The U.S. Department of Energy is starting a battery recycling research and development (R&D) center, aiming to reduce its reliance on an external supply of critical minerals such as cobalt and lithium as America’s dependence on foreign sources of essential materials undermines the energy security and national security.
The goal of the Department of Energy is to develop technologies to profitably capture 90 percent of all lithium-based battery in the U.S, for which they launched a Lithium-Ion Battery Recycling Prize. These lithium-ion batteries are collected and recycled at a rate of less than five percent.
The recycling contest will confer cash prizes of a total of $5.5 million to contestants, and those can find the creative solutions to collecting, storing, and transporting of the discarded lithium-ion batteries for recycling.
The department has decided to invest a sum of $15 million in a Lithium Battery R&D Recycling Center, and it will be a cost-effective recycling process to recover lithium battery materials. It will help the U.S. to grow globally in the competitive recycling industry. This center will be point by Argonne National Laboratory with the National Renewable Energy Laboratory and Oak Ridge National Laboratory, which will be closed-loop recycling for lithium-ion batteries.
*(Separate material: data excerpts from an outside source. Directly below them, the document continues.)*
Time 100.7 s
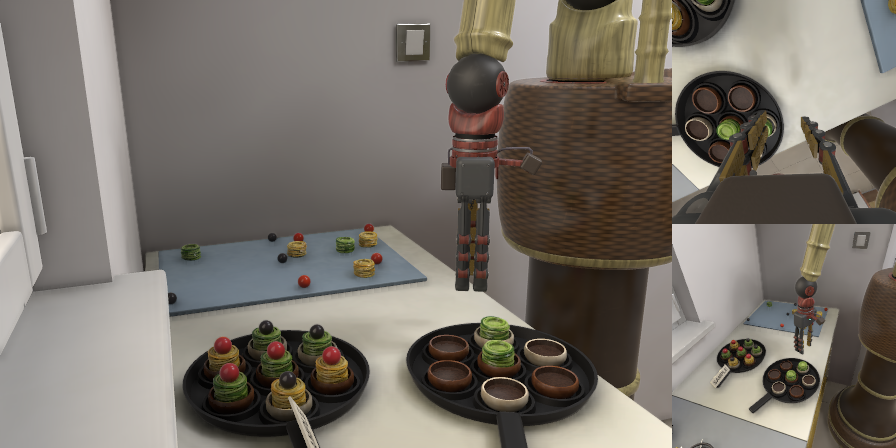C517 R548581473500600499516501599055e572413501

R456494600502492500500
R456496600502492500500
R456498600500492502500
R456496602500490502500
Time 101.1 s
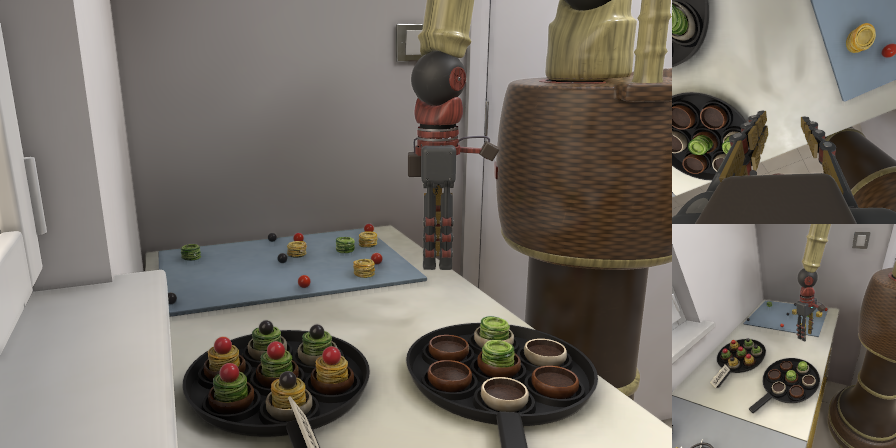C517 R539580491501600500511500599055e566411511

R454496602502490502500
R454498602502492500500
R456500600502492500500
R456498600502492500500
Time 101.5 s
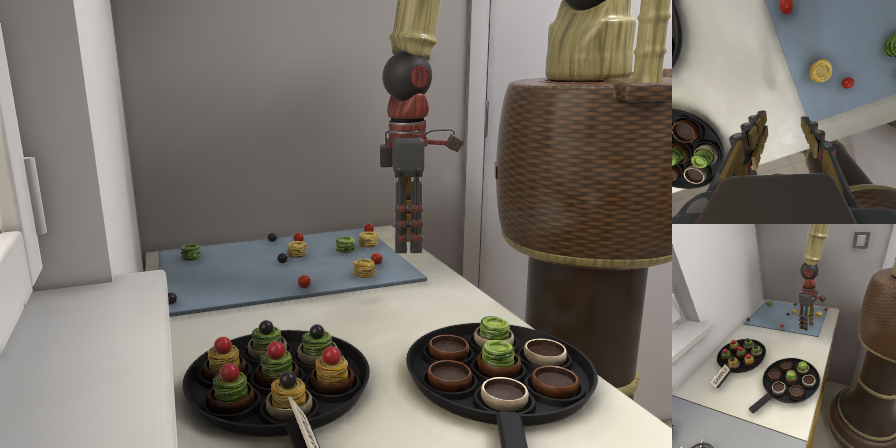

The R&D center and the prize will be able to reclaim and recycle critical materials, like cobalt and lithium from lithium-based battery technology used in consumer electronics, energy storage, defense, and transportation applications. Modeling and analysis tools are generated and used for helping a direct an efficient path of R&D and validating the work performed within the center. However, critical materials such as lithium and cobalt are costly and dependent on foreign sources for production.
The Democratic Republic of the Congo produces more than 60 percent of cobalt globally and is the world’s highest producer of cobalt and mines. Africa recently declared the mineral a “strategic” commodity and also raised royalty rates for mining companies. According to the U.S. Geological Survey’s Mineral Commodity, the world’s largest producers of lithium are Australia, Chile, and Argentina.